SEZIONE PRIMA CIVILE

Composta dagli Ill.mi Sigg.ri Magistrati:

Dott. DIDONE Antonio – Presidente –

Dott. FEDERICO Guido – Consigliere –

Dott. PAZZI Alberto – Consigliere –

Dott. VELLA Paola – Consigliere –

Dott. DOLMETTA Aldo Angelo – rel. Consigliere –

ha pronunciato la seguente:

ORDINANZA

sul ricorso 33251/2018 proposto da:

O.D., elettivamente domiciliato in Bologna, via Marconi n. 43, presso lo studio dell’avvocato Mario Marcuz, che lo rappresenta e difende giusta procura speciale in calce al ricorso;

– ricorrente –

contro

Ministero dell’Interno, in persona del Ministro pro tempore;

– intimato –

avverso la sentenza n. 1062/2018 della CORTE D’APPELLO di BOLOGNA, depositata il 18/04/2018;

udita la relazione della causa svolta nella Camera di consiglio del 29/10/2019 dal Cons.
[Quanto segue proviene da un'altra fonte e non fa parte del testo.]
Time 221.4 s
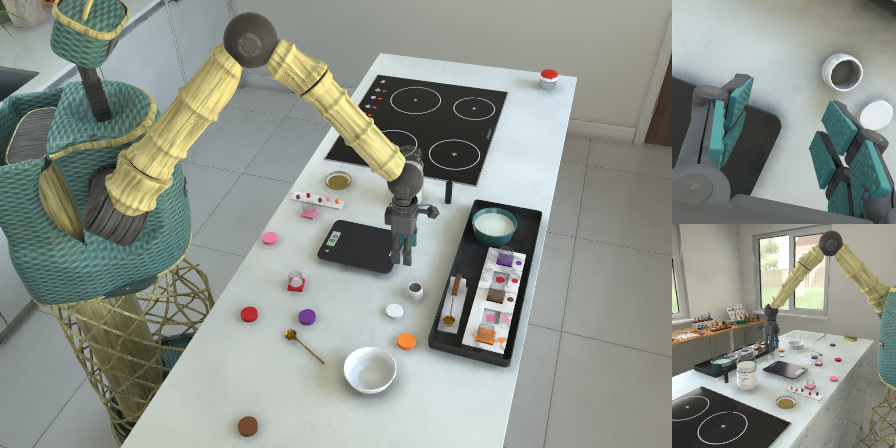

Dott. ALDO ANGELO DOLMETTA.

FATTI DI CAUSA

1.- O.D., di origine nigeriana (Edo State), ha presentato ricorso avverso la decisione resa dal Tribunale di Bologna (data deposito: 15 ottobre 2016) che, in via di conferma della decisione della Commissione territoriale di Bologna – sezione distaccata di Forlì – Cesena, aveva escluso la sussistenza degli estremi per il riconoscimento della protezione internazionale (status di rifugiato, protezione sussidiaria), come pure della protezione umanitaria.

2.- Con sentenza depositata il 18 aprile 2018, la Corte di Appello di Bologna ha respinto il ricorso così presentato.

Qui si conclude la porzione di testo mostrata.